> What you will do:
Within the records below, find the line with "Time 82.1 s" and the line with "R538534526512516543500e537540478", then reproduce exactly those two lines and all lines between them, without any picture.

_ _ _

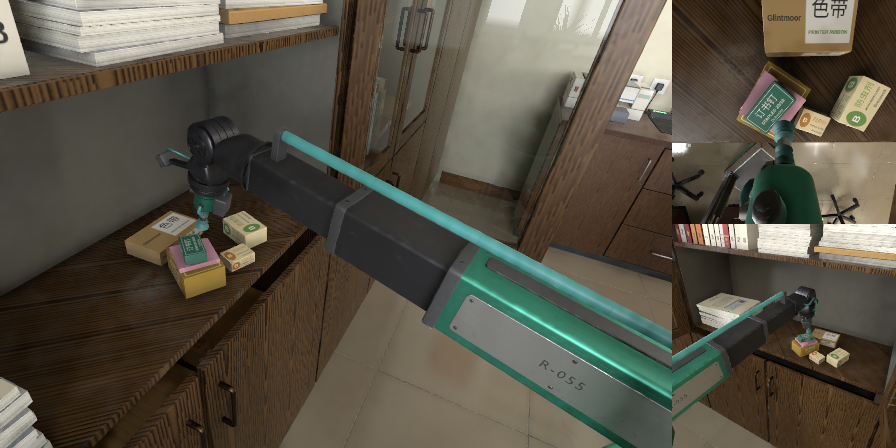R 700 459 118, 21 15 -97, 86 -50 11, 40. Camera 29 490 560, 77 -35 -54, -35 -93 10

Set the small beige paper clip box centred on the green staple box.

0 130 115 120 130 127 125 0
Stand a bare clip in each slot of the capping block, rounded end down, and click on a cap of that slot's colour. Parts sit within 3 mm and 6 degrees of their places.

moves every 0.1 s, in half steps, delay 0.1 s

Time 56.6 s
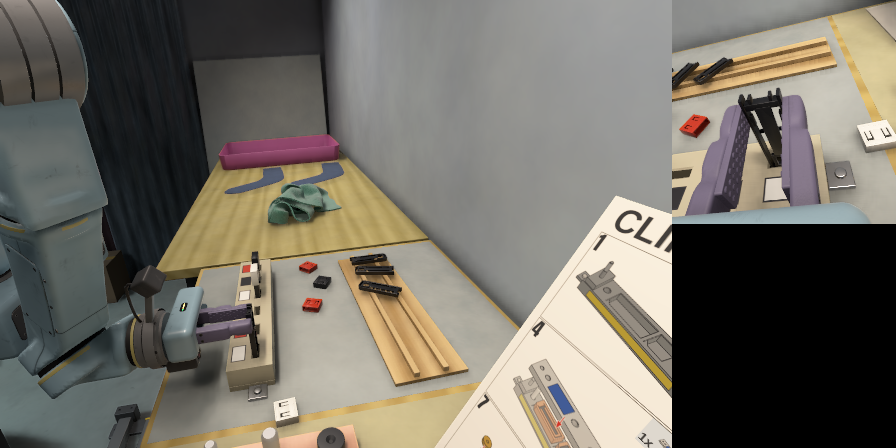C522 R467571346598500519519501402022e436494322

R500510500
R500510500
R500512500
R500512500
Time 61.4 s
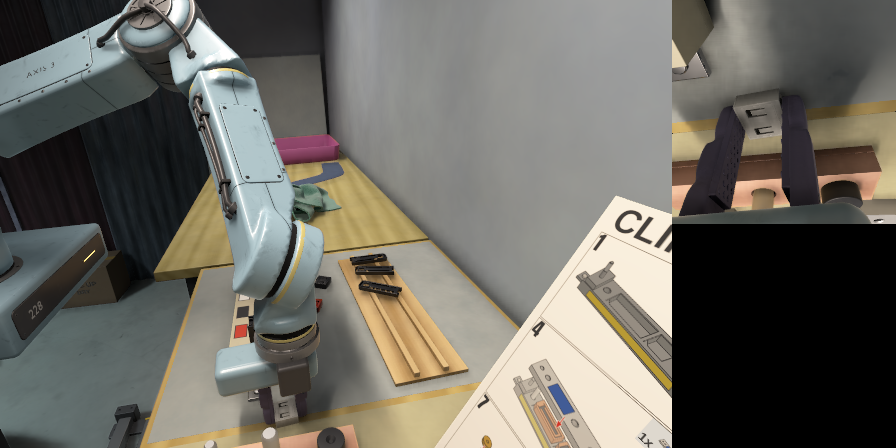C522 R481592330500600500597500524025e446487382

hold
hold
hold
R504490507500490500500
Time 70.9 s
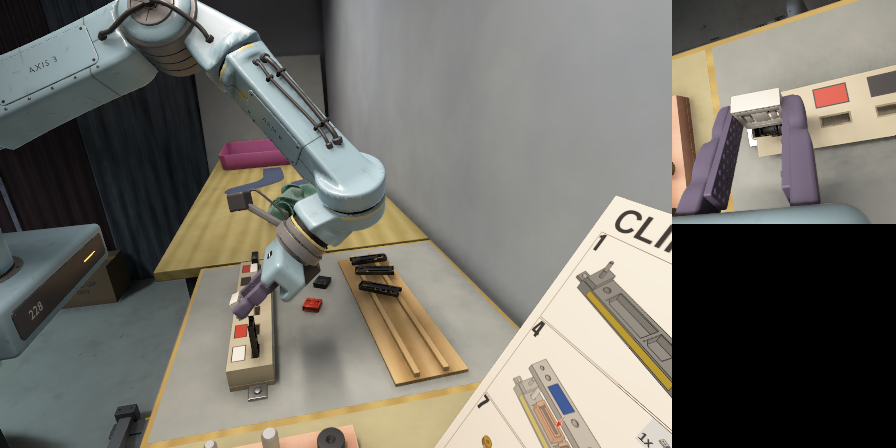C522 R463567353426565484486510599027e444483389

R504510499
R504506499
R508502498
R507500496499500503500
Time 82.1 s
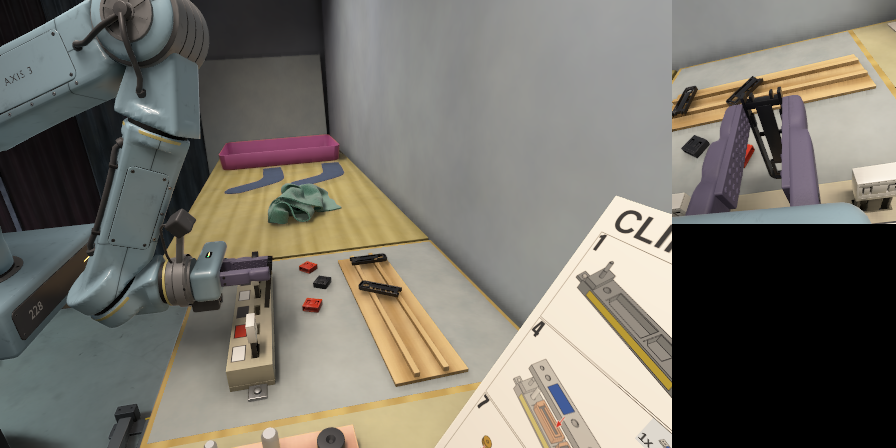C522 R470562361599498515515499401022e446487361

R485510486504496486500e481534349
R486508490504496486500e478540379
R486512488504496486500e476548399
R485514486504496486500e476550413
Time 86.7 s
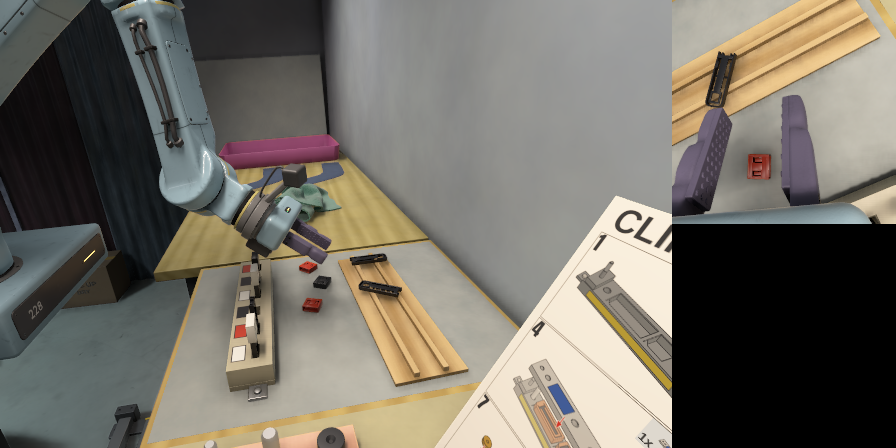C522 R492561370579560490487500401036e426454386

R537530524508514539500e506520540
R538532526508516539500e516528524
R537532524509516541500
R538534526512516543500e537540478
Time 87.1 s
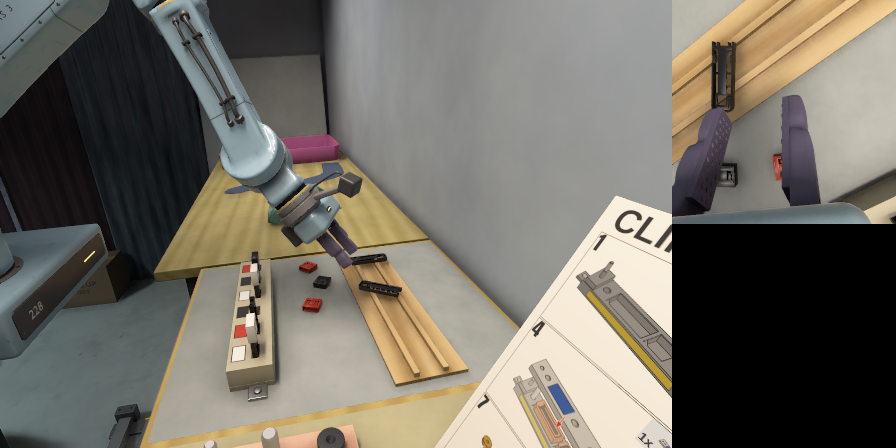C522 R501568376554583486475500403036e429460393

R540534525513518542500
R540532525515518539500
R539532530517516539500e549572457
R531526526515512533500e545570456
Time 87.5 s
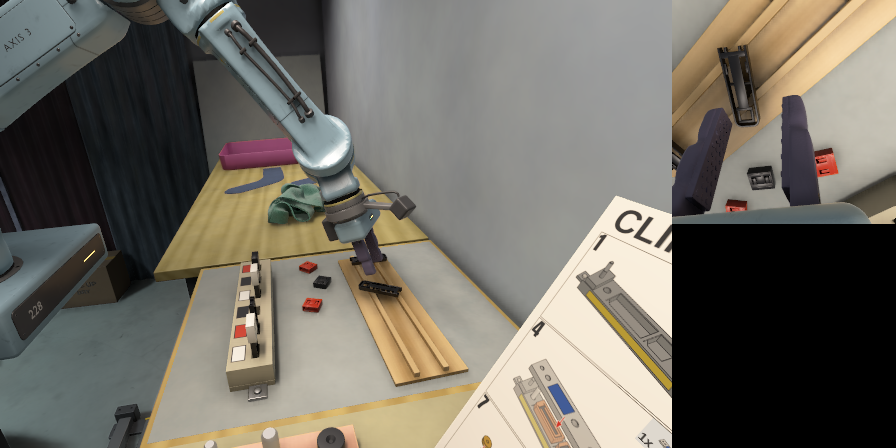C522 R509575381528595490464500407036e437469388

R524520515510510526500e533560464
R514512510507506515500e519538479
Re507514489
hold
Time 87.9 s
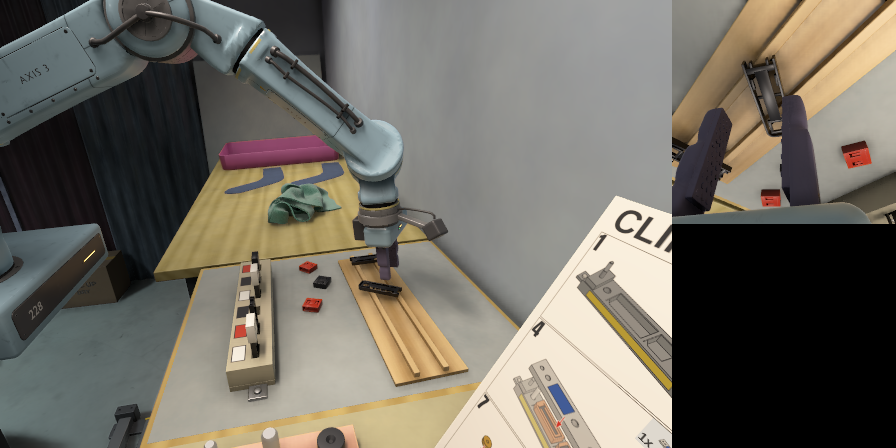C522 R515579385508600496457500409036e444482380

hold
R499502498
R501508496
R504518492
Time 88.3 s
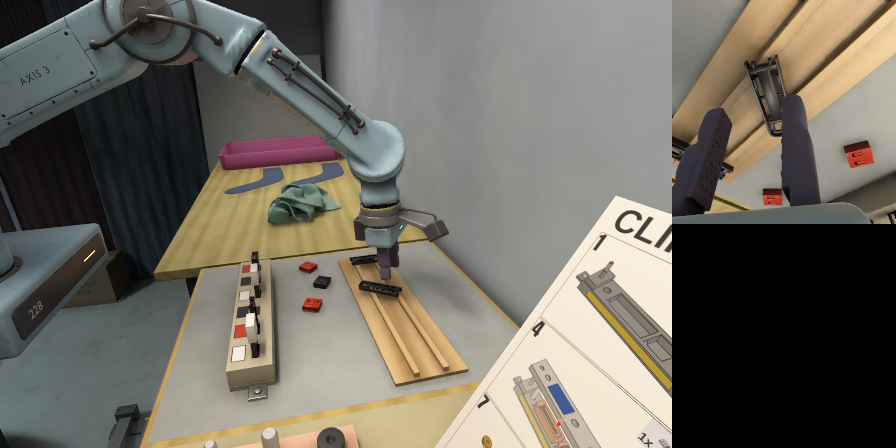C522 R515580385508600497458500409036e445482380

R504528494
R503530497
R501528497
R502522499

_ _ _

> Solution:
Time 82.1 s
C522 R470562361599498515515499401022e446487361

R485510486504496486500e481534349
R486508490504496486500e478540379
R486512488504496486500e476548399
R485514486504496486500e476550413
Time 86.7 s
C522 R492561370579560490487500401036e426454386

R537530524508514539500e506520540
R538532526508516539500e516528524
R537532524509516541500
R538534526512516543500e537540478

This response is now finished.